Try It: DataCamp - Merge Two DataFrames
In the exercise below, you are given two DataFrames:
HOME ID | DIVISION | KWH |
---|---|---|
10460 | Pacific | 3491.900 |
10787 | East North Central | 6195.942 |
11055 | Mountain North | 6976.000 |
14870 | Pacific | 10979.658 |
12200 | Mountain South | 19472.628 |
12228 | South Atlantic | 23645.160 |
10934 | East South Central | 19123.754 |
10731 | Middle Atlantic | 3982.231 |
13623 | East North Central | 9457.710 |
12524 | Pacific | 15199.859 |
HOME ID | CLIMATE | TOTAL SQUARE FEET |
---|---|---|
13623 | Cold/Very Cold | 1881 |
11055 | Cold/Very Cold | 2455 |
10460 | Marine | 800 |
12200 | Hot-Dry/Mixed-Dry | 3800 |
12524 | Marine | 1110 |
10332 | Hot-Dry/Mixed-Dry | 1630 |
12106 | Cold/Very Cold | 5184 |
11718 | Mixed-Humid | 1812 |
14500 | Marine | 2195 |
13193 | Marine | 847 |
* Data Source: Residential Energy Consumption Survey (RECS)(link is external), U.S. Energy Information Administration (accessed Nov. 15th, 2021)

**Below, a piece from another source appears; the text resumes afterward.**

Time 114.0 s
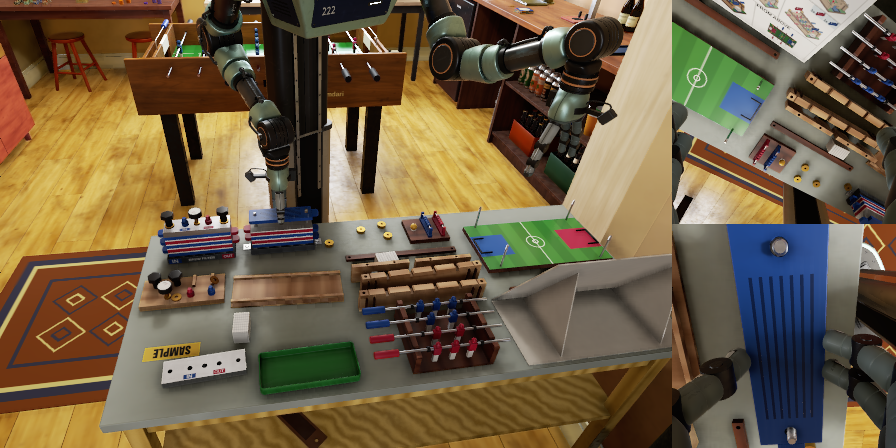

Note that these two DataFrames share some of the same cases, identified by "HOME ID" (a numeric idenifier unique to each home). In the exercise below, start by seeing what happens when you perform an 'inner' merge:
How does the resulting DataFrame change when you peform an 'outer' merge? A 'left' merge? A 'right' merge? Pay attention to which rows are kept and where NA values are inserted.